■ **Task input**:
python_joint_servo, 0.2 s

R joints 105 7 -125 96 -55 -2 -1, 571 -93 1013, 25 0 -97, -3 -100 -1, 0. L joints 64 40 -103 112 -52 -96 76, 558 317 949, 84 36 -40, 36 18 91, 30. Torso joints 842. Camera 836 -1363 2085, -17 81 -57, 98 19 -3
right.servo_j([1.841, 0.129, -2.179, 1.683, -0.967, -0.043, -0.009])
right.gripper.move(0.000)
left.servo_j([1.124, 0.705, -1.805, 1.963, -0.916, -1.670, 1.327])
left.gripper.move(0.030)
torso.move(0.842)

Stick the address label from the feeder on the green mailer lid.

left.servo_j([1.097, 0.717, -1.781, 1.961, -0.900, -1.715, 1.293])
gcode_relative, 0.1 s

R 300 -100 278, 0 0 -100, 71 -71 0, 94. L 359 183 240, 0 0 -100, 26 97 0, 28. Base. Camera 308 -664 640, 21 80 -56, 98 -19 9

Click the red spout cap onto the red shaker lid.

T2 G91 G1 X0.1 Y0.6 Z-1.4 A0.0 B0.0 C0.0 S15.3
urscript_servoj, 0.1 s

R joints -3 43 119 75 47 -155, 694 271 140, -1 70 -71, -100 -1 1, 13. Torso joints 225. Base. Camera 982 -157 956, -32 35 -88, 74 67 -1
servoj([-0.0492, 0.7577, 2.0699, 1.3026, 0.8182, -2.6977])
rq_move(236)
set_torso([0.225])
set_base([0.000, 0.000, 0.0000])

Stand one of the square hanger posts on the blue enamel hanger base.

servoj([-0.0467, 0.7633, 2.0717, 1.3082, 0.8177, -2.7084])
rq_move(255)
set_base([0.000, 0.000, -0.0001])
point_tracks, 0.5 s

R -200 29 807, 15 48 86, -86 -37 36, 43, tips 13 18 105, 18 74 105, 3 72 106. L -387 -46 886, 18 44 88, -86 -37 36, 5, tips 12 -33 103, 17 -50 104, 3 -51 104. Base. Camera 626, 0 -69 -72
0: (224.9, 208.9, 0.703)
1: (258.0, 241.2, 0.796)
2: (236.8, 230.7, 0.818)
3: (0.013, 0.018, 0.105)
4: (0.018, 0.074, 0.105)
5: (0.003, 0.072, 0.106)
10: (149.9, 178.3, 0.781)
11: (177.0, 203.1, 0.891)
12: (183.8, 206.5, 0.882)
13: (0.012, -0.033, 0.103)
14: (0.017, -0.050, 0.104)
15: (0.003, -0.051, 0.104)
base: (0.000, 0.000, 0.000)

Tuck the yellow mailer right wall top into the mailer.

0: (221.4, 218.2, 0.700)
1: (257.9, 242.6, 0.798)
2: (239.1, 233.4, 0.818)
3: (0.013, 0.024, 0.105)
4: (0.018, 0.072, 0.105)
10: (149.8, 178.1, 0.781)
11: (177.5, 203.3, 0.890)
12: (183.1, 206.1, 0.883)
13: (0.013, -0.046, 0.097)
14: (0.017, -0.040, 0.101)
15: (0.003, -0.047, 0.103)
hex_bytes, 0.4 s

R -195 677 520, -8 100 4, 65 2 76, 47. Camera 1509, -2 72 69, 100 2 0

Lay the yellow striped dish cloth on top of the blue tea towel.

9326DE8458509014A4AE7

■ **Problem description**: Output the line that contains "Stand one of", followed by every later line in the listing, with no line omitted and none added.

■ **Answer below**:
Stand one of the square hanger posts on the blue enamel hanger base.

servoj([-0.0467, 0.7633, 2.0717, 1.3082, 0.8177, -2.7084])
rq_move(255)
set_base([0.000, 0.000, -0.0001])
point_tracks, 0.5 s

R -200 29 807, 15 48 86, -86 -37 36, 43, tips 13 18 105, 18 74 105, 3 72 106. L -387 -46 886, 18 44 88, -86 -37 36, 5, tips 12 -33 103, 17 -50 104, 3 -51 104. Base. Camera 626, 0 -69 -72
0: (224.9, 208.9, 0.703)
1: (258.0, 241.2, 0.796)
2: (236.8, 230.7, 0.818)
3: (0.013, 0.018, 0.105)
4: (0.018, 0.074, 0.105)
5: (0.003, 0.072, 0.106)
10: (149.9, 178.3, 0.781)
11: (177.0, 203.1, 0.891)
12: (183.8, 206.5, 0.882)
13: (0.012, -0.033, 0.103)
14: (0.017, -0.050, 0.104)
15: (0.003, -0.051, 0.104)
base: (0.000, 0.000, 0.000)

Tuck the yellow mailer right wall top into the mailer.

0: (221.4, 218.2, 0.700)
1: (257.9, 242.6, 0.798)
2: (239.1, 233.4, 0.818)
3: (0.013, 0.024, 0.105)
4: (0.018, 0.072, 0.105)
10: (149.8, 178.1, 0.781)
11: (177.5, 203.3, 0.890)
12: (183.1, 206.1, 0.883)
13: (0.013, -0.046, 0.097)
14: (0.017, -0.040, 0.101)
15: (0.003, -0.047, 0.103)
hex_bytes, 0.4 s

R -195 677 520, -8 100 4, 65 2 76, 47. Camera 1509, -2 72 69, 100 2 0

Lay the yellow striped dish cloth on top of the blue tea towel.

9326DE8458509014A4AE7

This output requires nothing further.